“Let us pray ‘with’ and not only ‘for’ the martyrs” by Fr. John for The Texas Catholic.
One of my favorite musicians, Audrey Assad, once suggested we should be praying “with” the martyrs and not just “for” them. In this way, she introduced a very beautiful song, “Even Unto Death,” which was inspired by the execution of 21 Coptic Christians in Libya in February, 2015. She says she wrote it “to adopt the prayers of the martyrs” and so make them her own. The need to adopt their prayers is an ancient insight, and explains why Christians cultivated so passionately a memory of the martyrs — and especially their way of praying. Just think about how careful Luke the Evangelist was to record the final prayer of St. Stephen before he was stoned to death in the Acts of the Apostles (Acts 7:54-60).
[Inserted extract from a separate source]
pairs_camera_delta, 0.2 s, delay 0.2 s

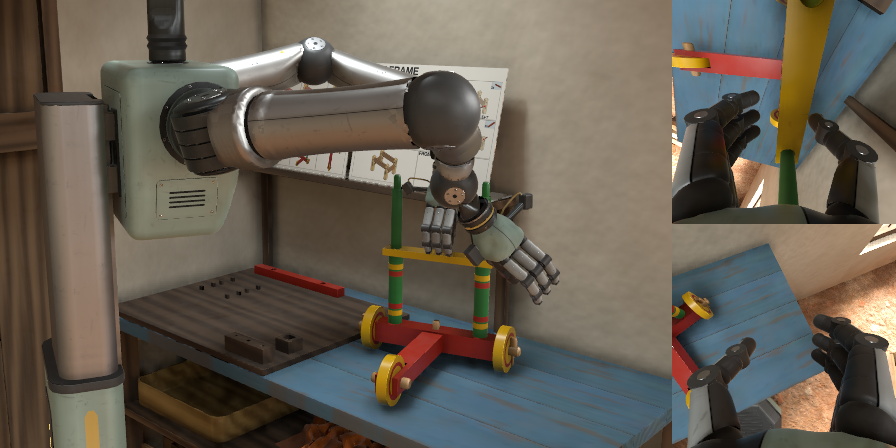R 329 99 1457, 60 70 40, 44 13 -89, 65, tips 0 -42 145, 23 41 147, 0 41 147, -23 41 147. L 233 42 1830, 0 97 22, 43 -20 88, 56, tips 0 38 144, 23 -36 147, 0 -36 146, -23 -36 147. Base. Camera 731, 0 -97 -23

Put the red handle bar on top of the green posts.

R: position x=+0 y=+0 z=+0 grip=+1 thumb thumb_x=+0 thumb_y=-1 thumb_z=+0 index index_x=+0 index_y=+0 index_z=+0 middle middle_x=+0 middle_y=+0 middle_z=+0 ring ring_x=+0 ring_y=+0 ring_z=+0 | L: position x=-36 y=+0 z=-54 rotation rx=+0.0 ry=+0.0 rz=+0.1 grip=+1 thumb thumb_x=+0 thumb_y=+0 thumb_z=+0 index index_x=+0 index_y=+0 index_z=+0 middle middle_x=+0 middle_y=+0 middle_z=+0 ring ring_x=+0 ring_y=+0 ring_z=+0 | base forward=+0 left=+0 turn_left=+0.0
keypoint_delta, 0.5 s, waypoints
The courage of the martyrs is awesome, and their witness is encouraging; but it is really the interior movement of their hearts as they prepare to go to death for the sake of faithful love that brings us to cherish them. I was reminded of this recently as I read the book, “Abducted in Iraq” by Saad Sirop Hanna, a memoir about the young Iraqi priest who spent about a month in captivity under terrorists in 2006. During his captivity, he was frequently beaten and threatened with death unless he converted to Islam.
Thankfully, he was eventually released. In a chapter titled “Beyond Survival,” Hanna relates the thoughts he had at a critical moment in his captivity. It was the moment he surpassed “that most basic instinct of all living things — survival.”
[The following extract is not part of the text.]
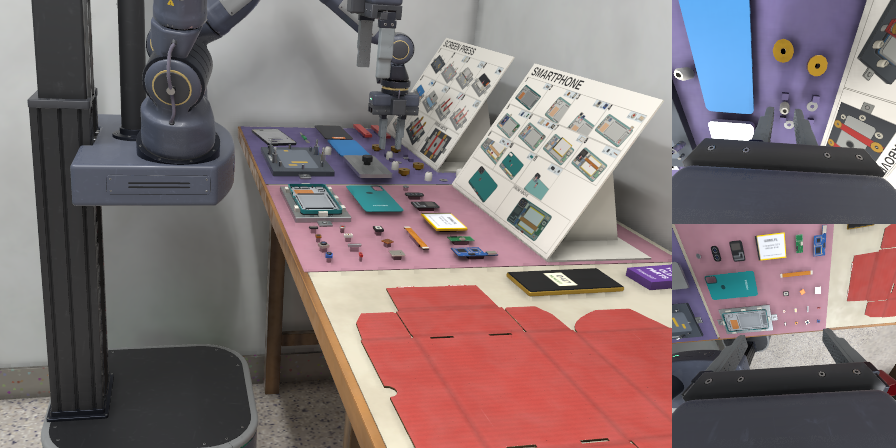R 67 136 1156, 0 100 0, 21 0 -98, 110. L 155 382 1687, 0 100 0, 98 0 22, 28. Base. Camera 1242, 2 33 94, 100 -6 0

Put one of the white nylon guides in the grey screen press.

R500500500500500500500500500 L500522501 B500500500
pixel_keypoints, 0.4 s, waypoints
In that moment he found an unconquerable confidence despite the life-threatening situation in which he stood. The prospect of death had brought him a priceless treasure — courageous contact with reality. Only there can we meet God.
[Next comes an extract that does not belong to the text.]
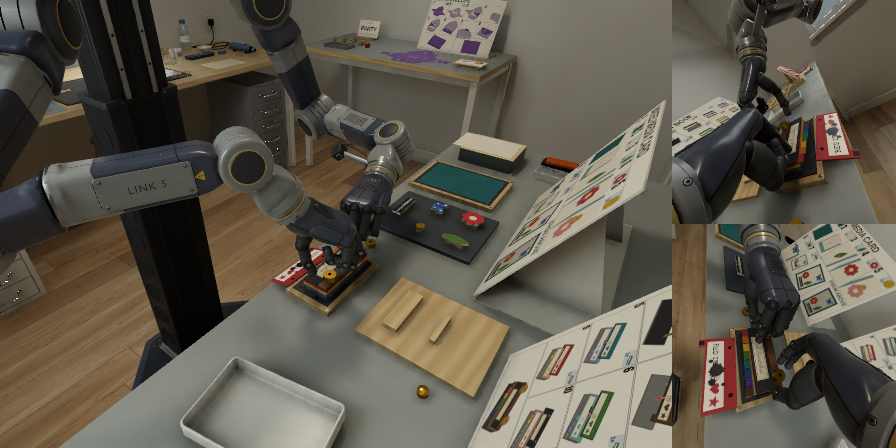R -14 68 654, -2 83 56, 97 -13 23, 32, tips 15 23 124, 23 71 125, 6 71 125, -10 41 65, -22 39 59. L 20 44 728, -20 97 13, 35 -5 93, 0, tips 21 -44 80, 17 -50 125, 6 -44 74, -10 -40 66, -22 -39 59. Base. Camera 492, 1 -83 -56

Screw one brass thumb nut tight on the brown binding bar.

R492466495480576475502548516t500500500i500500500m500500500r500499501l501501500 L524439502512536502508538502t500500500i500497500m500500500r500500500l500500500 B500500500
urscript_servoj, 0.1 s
“We live in a world filled with distractions. With petty wants passing themselves off as needs, and fleeting joys masquerading as fulfillment. If there is a gift to be found in the close proximity of death, then it is surely perspective. […] You cannot but ask, who could I have been in this world? And who was I truly? With regret, I stared at the many failures of my life, at the times when I could have done more but chose not to. The people I could have helped but, for whatever unworthy reason, chose not to. The sick, the poor, the lonely. Through the blindfold, I watched a projector play my memories, and found myself too often quick to judge. At times too ready to exclude, too unwilling to understand, too slow to forgive. For me, and for those who believe as I do, the purpose of life is to find a oneness with God. There lies true happiness. And yet the quest for happiness can never be a selfish endeavor, for being one with God means to dwell in the collective and not the singular. Not to believe in heaven, and perform the necessary acts to reach it, but to believe in love and in living a life in accordance with that purpose. […] The shadow of death purifies this belief. It blows away the dust of the unimportant, and though it is neither a controversial nor a novel thought to say that love is the ultimate measure of a life well lived, to stand beside your scales and to weigh the acts of ‘I did’ against the ones of ‘I should have done’ is to learn once and for all that the measure of life is meaning.”
When we pray with the martyrs, we have a chance to enter into their perspective. We wake up from the daze of daily life and see clearly that “only one thing” is necessary (Lk 10:42), union with God, and in him the preservation of all that is worth preserving — love. We learn to detach from every false absolute — all our “petty wants passing themselves off as needs, and fleeting joys masquerading as fulfillment” — and thereby find strength to give ourselves away in love. I believe this vision grants the martyrs an unconquerable peace as they face a violent end. Nothing need stop our own hearts from moving with theirs. We too can wake up, lose our lives in love, and so one day find ourselves preserved into eternity.